Architecture Summary

┌─────────────────────────────────────────────────────┐
│                  AI Context OS Desktop               │
│  ┌─────────────┐  ┌──────────┐  ┌───────────────┐  │
│  │  File       │  │ Scoring  │  │  Governance   │  │
│  │  Explorer   │  │ Engine   │  │  & Health     │  │
│  └──────┬──────┘  └────┬─────┘  └───────┬───────┘  │
│         │              │                │            │
│  ┌──────▼──────────────▼────────────────▼───────┐   │
│  │              Workspace (~/AI-Context-OS/)      │   │
│  │  inbox/ sources/ .ai/ ... your/folders/       │   │
│  │  claude.md  _index.yaml  .cache/              │   │
│  └──────────────────────────┬────────────────────┘   │
└─────────────────────────────┼──────────────────────┘
                              │
          ┌───────────────────┼───────────────────┐
          │                   │                   │
    ┌─────▼──────┐    ┌──────▼──────┐    ┌──────▼──────┐
    │ MCP stdio  │    │  MCP HTTP   │    │   Static    │
    │ (CLI tools)│    │ :3847 (IDE) │    │  .md files  │
    └─────┬──────┘    └──────┬──────┘    └──────┬──────┘
          │                  │                   │
    ┌─────▼──────┐    ┌──────▼──────┐    ┌──────▼──────┐
    │Claude Code │    │   Cursor    │    │   Any AI    │
    │  Codex CLI │    │  Windsurf   │    │   reading   │
    └────────────┘    └─────────────┘    │ claude.md   │
                                         └─────────────┘

Current Status

AI Context OS is in active development.

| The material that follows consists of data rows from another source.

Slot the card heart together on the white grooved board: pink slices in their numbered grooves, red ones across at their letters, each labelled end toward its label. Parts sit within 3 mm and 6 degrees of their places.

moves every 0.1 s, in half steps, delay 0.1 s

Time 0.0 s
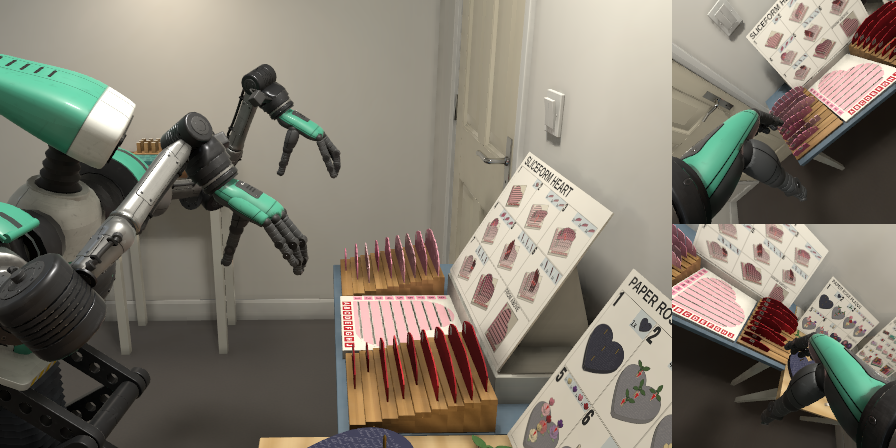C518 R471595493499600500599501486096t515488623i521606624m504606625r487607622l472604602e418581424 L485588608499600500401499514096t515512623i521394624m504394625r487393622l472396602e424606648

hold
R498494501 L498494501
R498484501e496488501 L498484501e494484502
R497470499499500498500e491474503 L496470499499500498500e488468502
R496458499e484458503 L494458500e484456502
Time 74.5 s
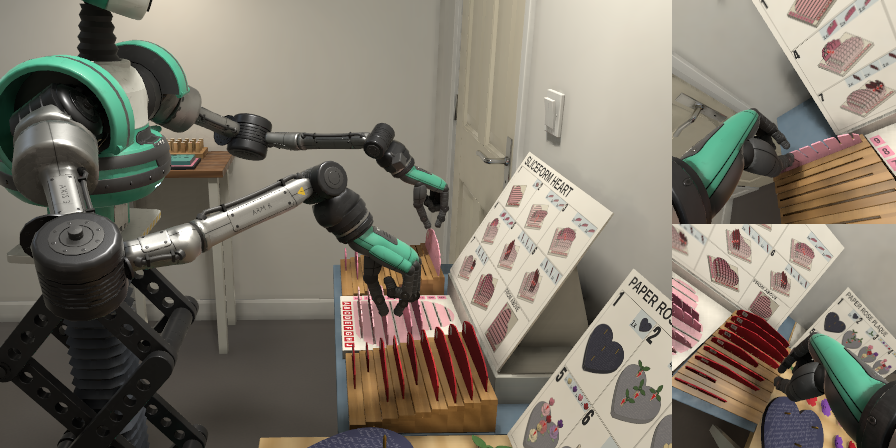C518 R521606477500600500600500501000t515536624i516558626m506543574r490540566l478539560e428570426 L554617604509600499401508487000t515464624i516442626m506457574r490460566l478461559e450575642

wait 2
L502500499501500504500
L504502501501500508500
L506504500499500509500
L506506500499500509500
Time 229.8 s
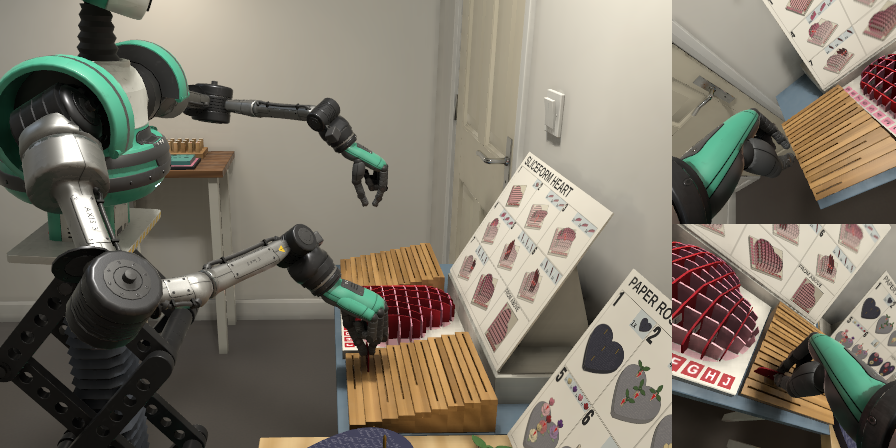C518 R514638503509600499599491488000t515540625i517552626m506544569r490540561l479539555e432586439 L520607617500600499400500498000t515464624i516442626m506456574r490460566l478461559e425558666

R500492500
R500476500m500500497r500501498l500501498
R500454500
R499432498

Core features are stable and in daily use:

✅ Workspace setup and file ontology
✅ YAML frontmatter + L0/L1/L2 tiered content
✅ Hybrid 6-signal scoring engine (Rust)
✅ Intent-adaptive weight profiles
✅ Query expansion
✅ MCP server (stdio + HTTP/SSE)
✅ Multi-tool router with adapters (Claude, Cursor, Windsurf, Codex)
✅ Governance (decay, conflicts, consolidation, scratch TTL)
✅ Health score (5-component)
✅ Observability (SQLite, query history)
✅ Simulation view (preview context for any query)
✅ Journal (daily outliner, Logseq-style)
✅ Tasks (YAML-frontmatter tasks with state/priority)
✅ Graph visualization (memory connectivity) with community coloring
✅ Community detection (LPA + tag co-occurrence) feeding graph proximity score
✅ God nodes governance tab (importance mismatch detection)
✅ Backup/restore

On the roadmap:

⬚ Local embedding model for true semantic scoring
⬚ Agents marketplace (installable agent templates)
⬚ Multi-workspace support
⬚ Import from Obsidian/Logseq

Built with Tauri v2, React, TypeScript (frontend) and Rust (backend). Packaged as a native desktop app for macOS, Windows, and Linux.